2023年夏の不祥事で信用を失ったビッグモーターは、2024年5月1日に社名を「BALM」へ変更しつつ、新会社「WECARS」を同日立ち上げて全事業を承継。12月2日にはBALMが民事再生を申請し、負債と不祥事を清算会社に封じ込めました。
旧社名を捨てたうえで新商標を掲げる“二段階分離スキーム”──その狙いと商標戦略を、弁理士の視点で解説します。
目次
1. 事業譲渡+新商標で「負の評価」を切り離す
- 信用失墜リスクの分離
ビッグモーター本体(現:BALM)は負債処理を担い、営業・サービス部門は伊藤忠系の新会社 WECARSへ移管する二段階スキームを採用。旧商標を残したままでは「負債・不祥事=新会社」という連想が避けられないため、新商標を導入してネガティブ連想を断ち切る ことが不可欠でした。ちなみに、ビッグモーター時代の商標権などは、WECARSに引き継がれて(移転されて)はおらず、この点からも「完全に別の会社」としてスタートを切ったことがわかります。 - 再建スポンサーのブランド戦略
出資元の伊藤忠グループは「業界透明化」を掲げ、「お客様」と「従業員」の両方を指す「WE(私たち)」の文字を冠した“WE + CARS”をネーミングに採用。BtoCにぴったりな、消費者目線で発音しやすく、ポジティブな共感を誘う単語に置き換え、再出発をアピールしています。
2. 「WECARS」商標の法的メリット
- 識別力・登録性
- 「WE」「CARS」自体はありふれた英語ですが、結合させた造語は日常語ではなく、第35類(中古自動車小売等)等の分野で十分な識別力があると判断されやすい。
- 国際展開を視野に入れた語感
- ローマ字7文字で短く、海外ドメイン・SNSハンドルを確保しやすい。WIPOのマドプロ出願で一括保護もしやすい。
- 商標“汚染”リスクの回避
- 「BIGMOTOR」は不祥事報道で毀損・希釈化(dilution)し、想起されるイメージが長期的価値を下げる恐れがあるため、ブランド切替は合理的。

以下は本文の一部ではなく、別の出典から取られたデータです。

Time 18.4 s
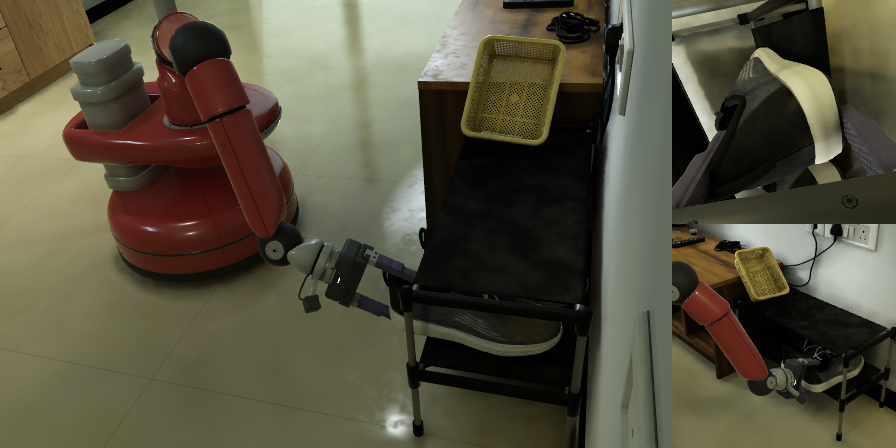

3. 実務上のチェックポイント(再建・リブランディングを検討中の企業向け)
手続き | 主な留意点 | おすすめアクション |
---|---|---|
商標調査 | WECARSと類似する先願・周知商標の有無 | J-PlatPat+海外Databaseで「WECARS」等を一括検索 |
商標出願 | まず日本で出願(必要性が高まれば主要市場(アジア・北米)に出願) | ①第35類 中古車小売 ②第36類 中古車売買の媒介 ③第37類 自動車の整備 等 |
移行告知 | 旧ブランド利用期間を明確化(例:1年) | デュアル表示期間を設けつつ新商標へ段階的に誘導(ただし、本件のように不祥事のイメージが強い場合は、すぐに新商標に切り替える方がいい場合もある) |
Web/SNS整合 | ドメイン・アプリ名・SEOリダイレクト | 旧サイトから 301リダイレクト、SNSハンドルも同時変更 |
4. まとめ:不祥事後の「商標切替」は損切りと同じ
- 信用を回復するには「名前を変える」だけですべてうまくいくわけではない。 同時に、
1) 経営陣の刷新
2) コンプライアンス体制の開示
3) 消費者メリットを示す新サービス
が三位一体で進むとき初めて新商標が資産になります。 - 大手であってもネガティブ連想が強い場合、社名・ブランド名を切替える機動力が優先される好例として、WECARS事例は今後のリブランディング指針になるでしょう。
商標は「会社の顔」。トラブルで顔が傷ついたとき、“整形”ではなく 「顔を取り替え、新しい人格を伴わせる」 のが今回の戦略です。リスクを抱えるブランドをお持ちの経営者の方は、税務・法務・マーケティングと併せて 商標の“信用コスト” を再計算してみてください。